RDFLib / prez

Prez is a data-configurable Linked Data API framework that delivers profiles of Knowledge Graph data according to the Content Negotiation by Profile standard.
BSD 3-Clause "New" or "Revised" License
18 stars 7 forks source link

Slow API requests #166

Closed jamiefeiss closed 7 months ago

jamiefeiss commented 8 months ago

Both locally and live instances (at least the IDN), the API tends to take over a second to return most responses. I think it would be good to revise what work the API is doing and how we can reduce these wait times where possible.

For example, here is an API call for a pretty small vocab (52 concepts) with Prez running locally pointing to a remote Jena instance:

Image

Here is an API call of a feature collection in the live IDN instance:

Image

recalcitrantsupplant commented 8 months ago

The known major slowdown that got introduced is link generation. This involves first searching for a class for each URI, then requests parent URIs if the link template requires it.
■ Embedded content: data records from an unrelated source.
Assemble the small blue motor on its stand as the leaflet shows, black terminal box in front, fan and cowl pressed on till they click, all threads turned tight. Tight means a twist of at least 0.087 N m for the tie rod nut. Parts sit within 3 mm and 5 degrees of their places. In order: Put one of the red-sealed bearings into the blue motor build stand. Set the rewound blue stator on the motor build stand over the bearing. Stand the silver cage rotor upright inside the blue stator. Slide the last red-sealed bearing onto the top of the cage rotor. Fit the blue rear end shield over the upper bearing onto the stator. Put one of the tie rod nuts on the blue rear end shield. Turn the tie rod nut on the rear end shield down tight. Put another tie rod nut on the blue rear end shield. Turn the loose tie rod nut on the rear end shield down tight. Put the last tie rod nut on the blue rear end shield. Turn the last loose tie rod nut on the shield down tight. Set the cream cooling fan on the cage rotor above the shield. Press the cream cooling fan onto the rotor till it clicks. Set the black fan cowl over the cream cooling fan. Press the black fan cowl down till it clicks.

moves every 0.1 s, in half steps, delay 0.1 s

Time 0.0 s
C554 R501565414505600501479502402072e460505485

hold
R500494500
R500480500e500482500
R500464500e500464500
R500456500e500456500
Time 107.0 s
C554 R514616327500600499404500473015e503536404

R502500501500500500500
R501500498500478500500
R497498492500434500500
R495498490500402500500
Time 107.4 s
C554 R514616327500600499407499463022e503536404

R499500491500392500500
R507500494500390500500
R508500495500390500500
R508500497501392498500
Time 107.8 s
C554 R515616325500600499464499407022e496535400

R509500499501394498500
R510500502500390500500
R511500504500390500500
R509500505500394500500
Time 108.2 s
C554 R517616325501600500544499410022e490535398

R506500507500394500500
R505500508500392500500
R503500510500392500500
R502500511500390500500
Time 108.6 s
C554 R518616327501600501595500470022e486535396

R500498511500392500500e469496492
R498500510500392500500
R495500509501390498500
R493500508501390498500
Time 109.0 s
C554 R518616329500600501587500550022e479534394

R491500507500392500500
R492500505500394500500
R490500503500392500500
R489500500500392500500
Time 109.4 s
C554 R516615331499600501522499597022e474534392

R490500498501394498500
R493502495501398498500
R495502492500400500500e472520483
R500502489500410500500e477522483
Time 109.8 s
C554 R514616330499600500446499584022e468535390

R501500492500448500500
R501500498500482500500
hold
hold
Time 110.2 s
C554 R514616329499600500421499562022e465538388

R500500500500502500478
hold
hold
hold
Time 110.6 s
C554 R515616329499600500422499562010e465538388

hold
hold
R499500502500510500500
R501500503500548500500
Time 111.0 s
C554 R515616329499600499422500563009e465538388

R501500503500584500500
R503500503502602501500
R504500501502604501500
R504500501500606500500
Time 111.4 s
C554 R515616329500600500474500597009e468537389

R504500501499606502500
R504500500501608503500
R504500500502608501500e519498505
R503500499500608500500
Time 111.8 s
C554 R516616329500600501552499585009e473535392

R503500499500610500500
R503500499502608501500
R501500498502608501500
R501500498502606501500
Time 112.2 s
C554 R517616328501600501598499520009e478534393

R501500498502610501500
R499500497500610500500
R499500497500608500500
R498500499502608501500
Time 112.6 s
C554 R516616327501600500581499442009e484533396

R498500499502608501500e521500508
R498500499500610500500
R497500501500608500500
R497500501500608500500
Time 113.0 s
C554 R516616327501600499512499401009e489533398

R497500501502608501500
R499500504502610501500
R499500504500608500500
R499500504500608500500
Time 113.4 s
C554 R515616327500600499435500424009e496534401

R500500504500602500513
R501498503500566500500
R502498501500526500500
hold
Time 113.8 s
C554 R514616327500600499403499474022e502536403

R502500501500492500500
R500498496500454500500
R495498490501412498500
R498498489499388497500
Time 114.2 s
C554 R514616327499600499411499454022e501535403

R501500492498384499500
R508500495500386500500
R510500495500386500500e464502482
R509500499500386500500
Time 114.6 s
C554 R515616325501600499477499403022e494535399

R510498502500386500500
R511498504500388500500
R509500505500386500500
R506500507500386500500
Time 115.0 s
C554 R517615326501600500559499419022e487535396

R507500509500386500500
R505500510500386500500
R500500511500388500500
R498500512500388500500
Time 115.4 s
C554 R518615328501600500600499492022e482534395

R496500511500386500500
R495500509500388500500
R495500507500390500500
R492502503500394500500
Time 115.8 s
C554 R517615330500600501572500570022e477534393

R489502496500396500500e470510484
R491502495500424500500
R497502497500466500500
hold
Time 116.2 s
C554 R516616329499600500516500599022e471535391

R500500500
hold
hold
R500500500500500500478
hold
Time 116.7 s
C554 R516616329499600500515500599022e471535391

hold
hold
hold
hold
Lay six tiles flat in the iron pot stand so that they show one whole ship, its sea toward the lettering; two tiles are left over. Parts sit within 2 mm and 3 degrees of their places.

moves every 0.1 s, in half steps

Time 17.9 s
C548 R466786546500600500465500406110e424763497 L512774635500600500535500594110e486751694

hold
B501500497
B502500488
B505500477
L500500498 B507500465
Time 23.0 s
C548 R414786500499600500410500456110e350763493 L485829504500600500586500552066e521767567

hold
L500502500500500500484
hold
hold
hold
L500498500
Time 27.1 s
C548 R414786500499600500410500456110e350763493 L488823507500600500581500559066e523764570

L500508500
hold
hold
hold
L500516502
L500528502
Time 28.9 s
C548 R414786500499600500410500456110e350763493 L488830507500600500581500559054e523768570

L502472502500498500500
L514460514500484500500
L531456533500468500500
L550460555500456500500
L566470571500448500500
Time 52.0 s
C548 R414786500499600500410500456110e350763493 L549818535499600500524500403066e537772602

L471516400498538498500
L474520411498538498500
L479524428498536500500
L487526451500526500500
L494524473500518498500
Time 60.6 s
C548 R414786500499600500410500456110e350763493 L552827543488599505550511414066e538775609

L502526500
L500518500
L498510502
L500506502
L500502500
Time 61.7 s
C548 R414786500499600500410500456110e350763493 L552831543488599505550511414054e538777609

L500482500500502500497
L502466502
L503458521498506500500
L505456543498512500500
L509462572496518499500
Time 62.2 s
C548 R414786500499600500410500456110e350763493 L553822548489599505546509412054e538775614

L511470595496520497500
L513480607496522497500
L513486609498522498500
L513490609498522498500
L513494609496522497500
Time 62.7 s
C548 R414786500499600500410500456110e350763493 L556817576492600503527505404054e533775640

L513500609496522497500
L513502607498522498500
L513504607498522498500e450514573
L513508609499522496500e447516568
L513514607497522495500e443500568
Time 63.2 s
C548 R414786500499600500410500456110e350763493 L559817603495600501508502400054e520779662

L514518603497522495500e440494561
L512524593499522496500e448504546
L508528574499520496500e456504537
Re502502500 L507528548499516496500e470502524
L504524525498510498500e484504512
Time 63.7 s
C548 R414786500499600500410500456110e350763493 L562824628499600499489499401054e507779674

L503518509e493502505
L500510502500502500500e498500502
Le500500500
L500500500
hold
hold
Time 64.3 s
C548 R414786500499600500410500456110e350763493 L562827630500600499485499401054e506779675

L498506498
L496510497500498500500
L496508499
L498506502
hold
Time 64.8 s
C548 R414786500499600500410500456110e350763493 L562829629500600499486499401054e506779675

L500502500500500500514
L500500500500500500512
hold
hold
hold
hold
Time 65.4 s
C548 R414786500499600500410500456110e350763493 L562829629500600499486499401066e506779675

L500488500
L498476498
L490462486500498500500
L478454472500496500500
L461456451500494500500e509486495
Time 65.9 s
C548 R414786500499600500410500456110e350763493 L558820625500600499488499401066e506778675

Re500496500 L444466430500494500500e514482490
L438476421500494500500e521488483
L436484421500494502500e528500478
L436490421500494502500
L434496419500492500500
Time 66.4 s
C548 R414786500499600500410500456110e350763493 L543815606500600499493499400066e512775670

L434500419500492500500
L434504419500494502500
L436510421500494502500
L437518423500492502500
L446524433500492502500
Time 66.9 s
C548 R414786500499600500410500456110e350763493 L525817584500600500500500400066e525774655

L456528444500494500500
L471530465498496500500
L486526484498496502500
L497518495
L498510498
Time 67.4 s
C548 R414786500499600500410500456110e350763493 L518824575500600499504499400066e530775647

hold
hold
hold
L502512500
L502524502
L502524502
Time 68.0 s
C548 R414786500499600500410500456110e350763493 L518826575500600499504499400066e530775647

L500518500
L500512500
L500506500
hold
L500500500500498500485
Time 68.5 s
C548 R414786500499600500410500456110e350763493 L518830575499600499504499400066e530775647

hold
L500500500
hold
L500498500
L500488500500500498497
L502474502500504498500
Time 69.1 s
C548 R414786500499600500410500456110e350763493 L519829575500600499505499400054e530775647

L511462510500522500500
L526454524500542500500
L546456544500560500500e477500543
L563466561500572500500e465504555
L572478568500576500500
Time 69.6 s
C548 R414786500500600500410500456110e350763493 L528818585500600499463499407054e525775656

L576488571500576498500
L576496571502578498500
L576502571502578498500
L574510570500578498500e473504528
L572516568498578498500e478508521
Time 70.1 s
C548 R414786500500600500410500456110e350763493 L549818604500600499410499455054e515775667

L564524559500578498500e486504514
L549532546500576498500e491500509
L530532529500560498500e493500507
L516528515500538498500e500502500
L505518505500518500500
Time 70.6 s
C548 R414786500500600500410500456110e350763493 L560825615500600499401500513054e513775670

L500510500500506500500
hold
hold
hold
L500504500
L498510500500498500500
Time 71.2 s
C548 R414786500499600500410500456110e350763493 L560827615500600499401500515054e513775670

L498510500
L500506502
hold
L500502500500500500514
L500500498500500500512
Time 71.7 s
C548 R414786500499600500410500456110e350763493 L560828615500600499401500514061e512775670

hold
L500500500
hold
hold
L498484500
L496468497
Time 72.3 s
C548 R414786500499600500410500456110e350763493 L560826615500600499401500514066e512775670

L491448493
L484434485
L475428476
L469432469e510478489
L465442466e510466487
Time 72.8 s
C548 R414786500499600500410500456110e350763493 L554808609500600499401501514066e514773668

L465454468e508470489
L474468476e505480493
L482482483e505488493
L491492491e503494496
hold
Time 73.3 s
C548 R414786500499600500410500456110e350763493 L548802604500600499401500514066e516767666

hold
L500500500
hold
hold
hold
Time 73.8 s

A larger vocab Howard showed me had ~250 URIs, so this would be 250 class queries + a smaller number of parent queries. These queries are individually cheap but the volume makes things slow in aggregate. With the current model of looking for a link for anything that is a URI, I think all we can do is cache the links and class information when generated. I've added this link caching to a branch I'll create a PR in the next few days that includes it. Will also try to add class caching. The link caching alone means large initial queries (in Howard's case ~30s), once cached, are <1s.

Other than this, probably just caching of responses in general would help. I haven't figured out how to profile the code yet - but I don't believe any of the other processing e.g. ConnegP is slow - it's all on small volumes of data in memory. Would be good to confirm if possible though.